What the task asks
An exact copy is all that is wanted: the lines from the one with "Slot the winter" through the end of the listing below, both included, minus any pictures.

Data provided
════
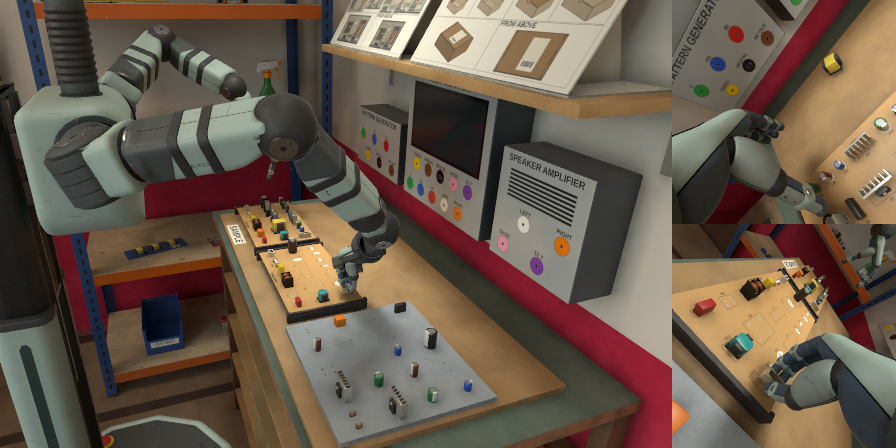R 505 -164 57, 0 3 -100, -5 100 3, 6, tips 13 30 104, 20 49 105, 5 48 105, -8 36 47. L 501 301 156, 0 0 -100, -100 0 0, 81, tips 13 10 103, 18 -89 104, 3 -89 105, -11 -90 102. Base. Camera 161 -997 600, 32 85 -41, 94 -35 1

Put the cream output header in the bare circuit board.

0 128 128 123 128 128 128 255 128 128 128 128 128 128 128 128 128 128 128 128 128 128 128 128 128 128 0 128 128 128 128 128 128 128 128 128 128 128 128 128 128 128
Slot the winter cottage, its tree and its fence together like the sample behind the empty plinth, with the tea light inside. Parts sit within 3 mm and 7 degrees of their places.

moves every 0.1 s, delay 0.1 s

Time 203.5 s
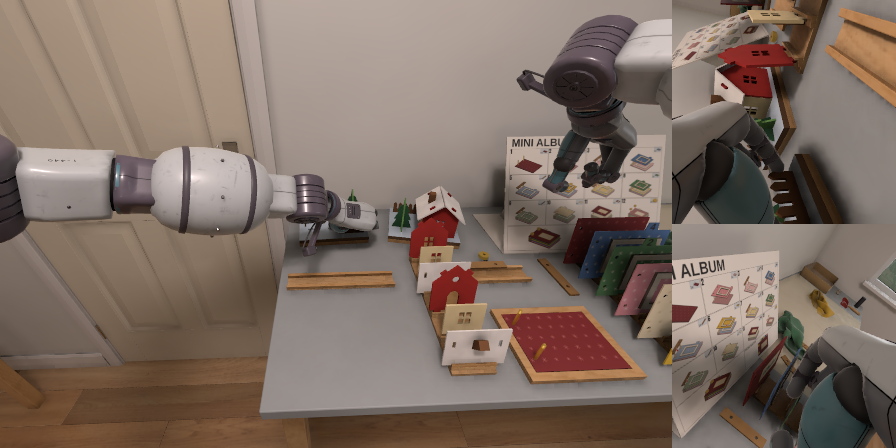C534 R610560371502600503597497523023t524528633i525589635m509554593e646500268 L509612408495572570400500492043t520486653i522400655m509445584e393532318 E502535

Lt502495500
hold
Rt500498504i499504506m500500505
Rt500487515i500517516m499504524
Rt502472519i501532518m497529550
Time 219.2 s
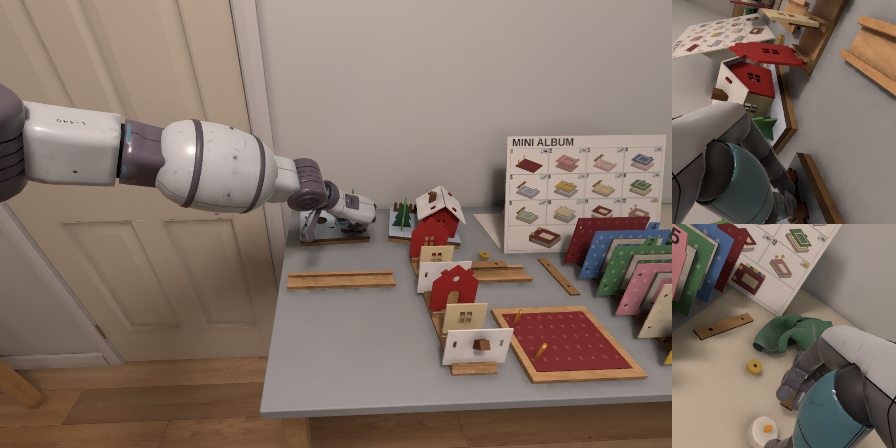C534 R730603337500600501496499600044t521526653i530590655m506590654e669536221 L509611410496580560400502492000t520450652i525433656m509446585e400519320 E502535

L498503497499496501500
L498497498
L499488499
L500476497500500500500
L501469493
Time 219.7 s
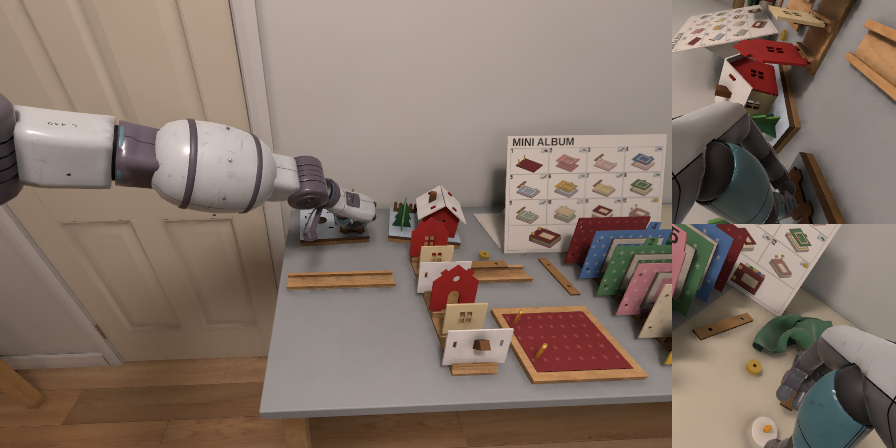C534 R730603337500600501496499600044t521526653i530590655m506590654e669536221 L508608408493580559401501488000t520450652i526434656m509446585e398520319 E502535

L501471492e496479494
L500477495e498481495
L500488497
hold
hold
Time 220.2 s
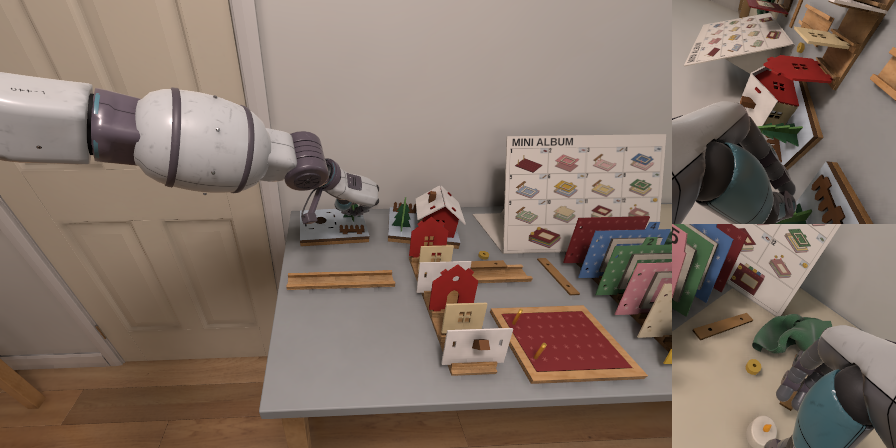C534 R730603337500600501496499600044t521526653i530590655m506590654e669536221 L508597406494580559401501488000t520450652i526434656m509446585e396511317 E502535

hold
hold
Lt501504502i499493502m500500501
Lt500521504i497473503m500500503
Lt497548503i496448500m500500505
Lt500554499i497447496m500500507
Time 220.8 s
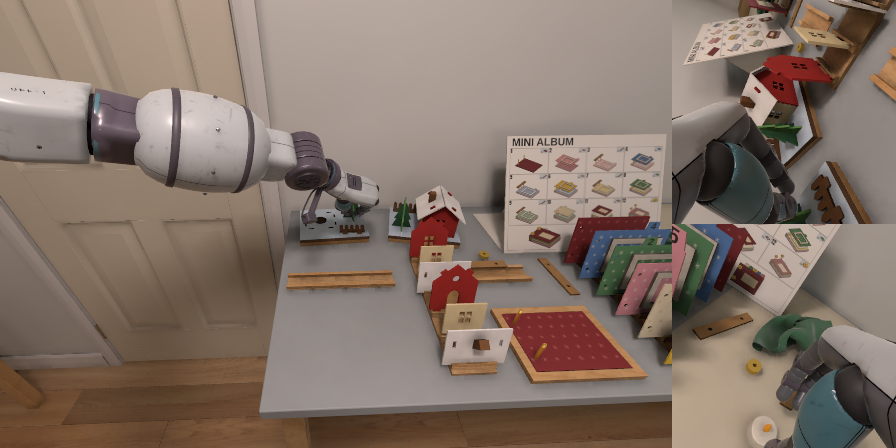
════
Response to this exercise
Slot the winter cottage, its tree and its fence together like the sample behind the empty plinth, with the tea light inside. Parts sit within 3 mm and 7 degrees of their places.

moves every 0.1 s, delay 0.1 s

Time 203.5 s
C534 R610560371502600503597497523023t524528633i525589635m509554593e646500268 L509612408495572570400500492043t520486653i522400655m509445584e393532318 E502535

Lt502495500
hold
Rt500498504i499504506m500500505
Rt500487515i500517516m499504524
Rt502472519i501532518m497529550
Time 219.2 s
C534 R730603337500600501496499600044t521526653i530590655m506590654e669536221 L509611410496580560400502492000t520450652i525433656m509446585e400519320 E502535

L498503497499496501500
L498497498
L499488499
L500476497500500500500
L501469493
Time 219.7 s
C534 R730603337500600501496499600044t521526653i530590655m506590654e669536221 L508608408493580559401501488000t520450652i526434656m509446585e398520319 E502535

L501471492e496479494
L500477495e498481495
L500488497
hold
hold
Time 220.2 s
C534 R730603337500600501496499600044t521526653i530590655m506590654e669536221 L508597406494580559401501488000t520450652i526434656m509446585e396511317 E502535

hold
hold
Lt501504502i499493502m500500501
Lt500521504i497473503m500500503
Lt497548503i496448500m500500505
Lt500554499i497447496m500500507
Time 220.8 s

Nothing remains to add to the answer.